Huston Smith, the man who helped the world understand other faiths, perhaps more than almost anyone else, died on Dec. 30 at age 97.
I first learned of it when my oldest sister, who lives in Berkeley, Calif., not far from Huston and Kendra Smith, sent me a note saying he had breathed his last about 7:30, the morning of Dec. 1, at his Berkeley home.
I was surprised that it took until Jan. 1 for a news story to show up about the death of this remarkable religion scholar.
Several years ago I was privileged to hear Smith when he spoke at Country Club Christian Church in Kansas City, Mo. Smith, who started his career attending Central Methodist University in Fayette, Mo., was quite elderly and mostly deaf, but he was still articulate and engaging.
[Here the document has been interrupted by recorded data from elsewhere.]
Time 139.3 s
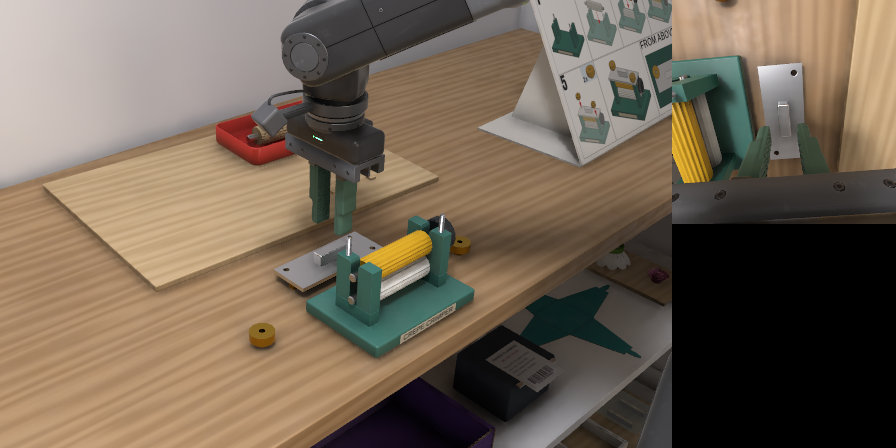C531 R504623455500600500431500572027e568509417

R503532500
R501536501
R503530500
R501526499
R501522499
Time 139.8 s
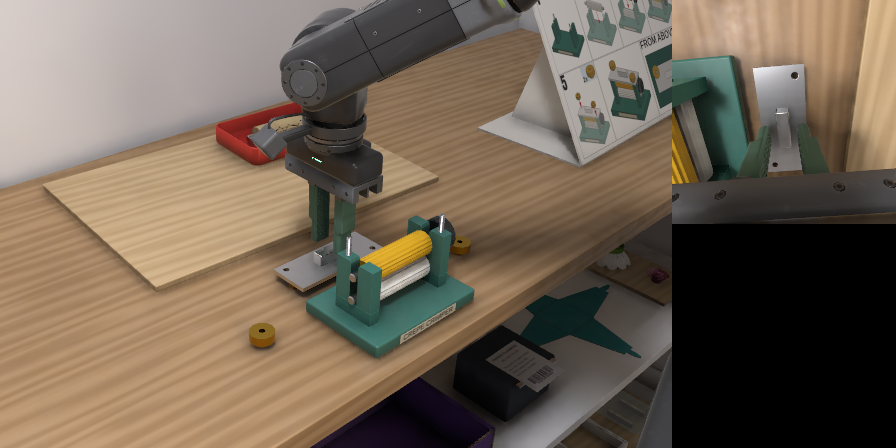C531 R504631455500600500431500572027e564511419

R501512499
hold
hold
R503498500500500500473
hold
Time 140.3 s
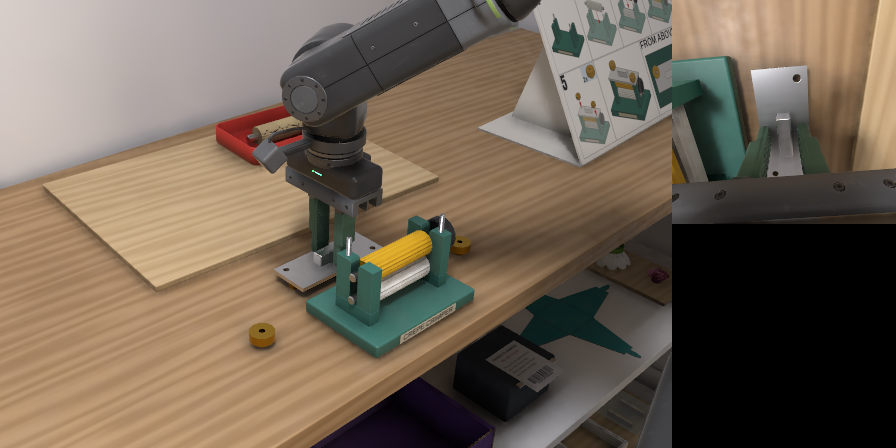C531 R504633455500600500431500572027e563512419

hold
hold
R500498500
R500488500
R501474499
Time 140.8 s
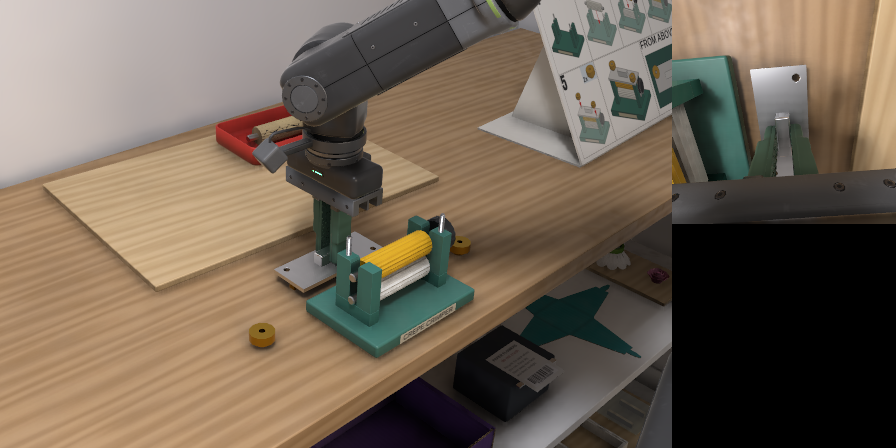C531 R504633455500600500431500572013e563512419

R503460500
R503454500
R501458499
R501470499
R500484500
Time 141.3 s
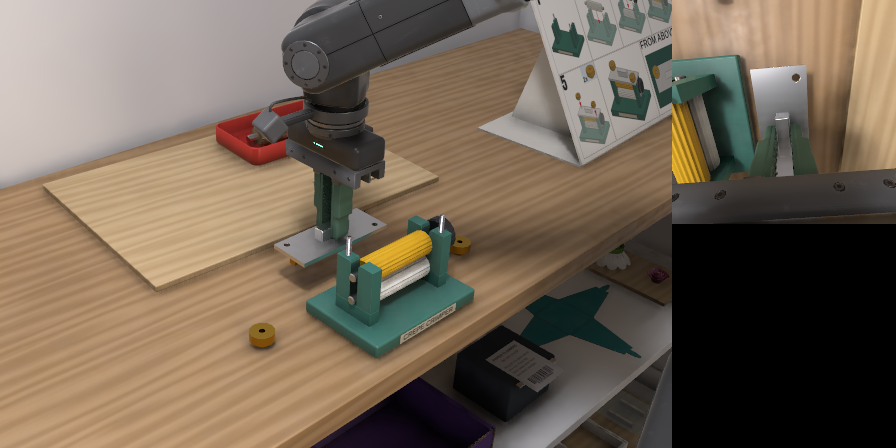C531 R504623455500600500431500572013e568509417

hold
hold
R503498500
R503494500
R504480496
What Smith, most famous for his book, The World’s Religions, brought to the discipline of religious studies was both a deep respect for religious traditions other than his own Methodist version of Christianity, and great humility about what can be known in any final way, and what, by contrast, requires faith.
It is an attitude I seek to model in my own latest book, The Value of Doubt.
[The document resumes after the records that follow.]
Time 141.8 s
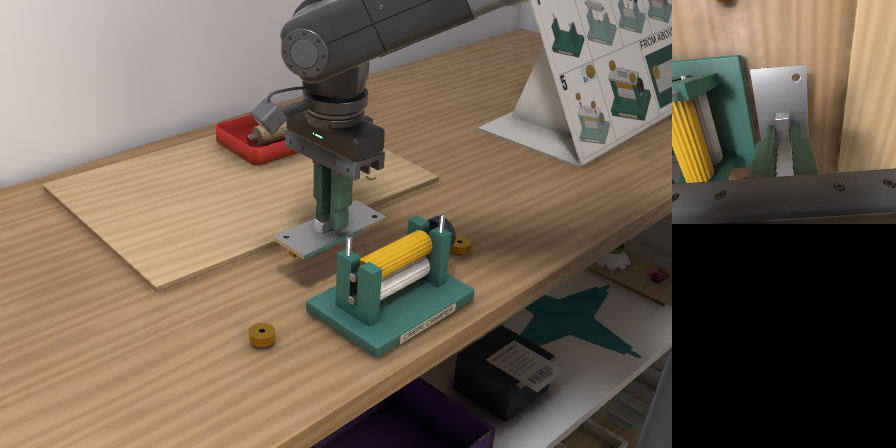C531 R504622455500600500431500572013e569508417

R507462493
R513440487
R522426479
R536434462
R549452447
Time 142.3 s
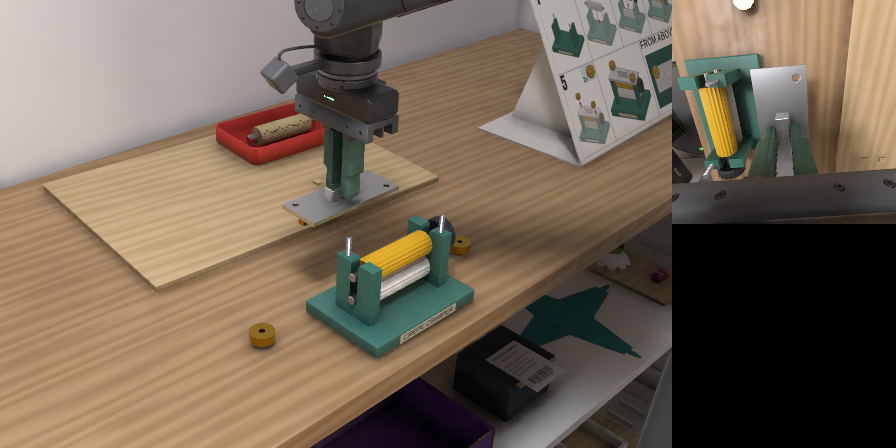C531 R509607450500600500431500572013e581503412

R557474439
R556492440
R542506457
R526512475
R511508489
Smith sought to understand religions by getting inside of them and seeing what makes them tick. He walked a mile or more in Hindu shoes, in Muslim shoes, in Jewish shoes, and on and on.
Sometimes his investigations of spiritual traditions and new spiritual movements led him to some strange places, such as when he sought to understand what Timothy Leary and others were learning about spiritual insights through use of psychedelic drugs.
But, for Smith, the idea was never to “turn on, tune in, drop out,” as Leary advised, but to learn.
We have entered a time in the politics of the United States when the openness and respect that Smith taught when it came to religious traditions is under severe strain, as the man who will become president in a matter of days is the same man who said he would ban Muslims from entering the U.S.
Perhaps one helpful thing to do might be to send Donald Trump a copy of Smith’s book about world religions, with a plea that he read it with an open heart.
That may seem wildly optimistic, but I’m betting if Smith were still here, and in good physical and mental shape, he might do that very thing himself.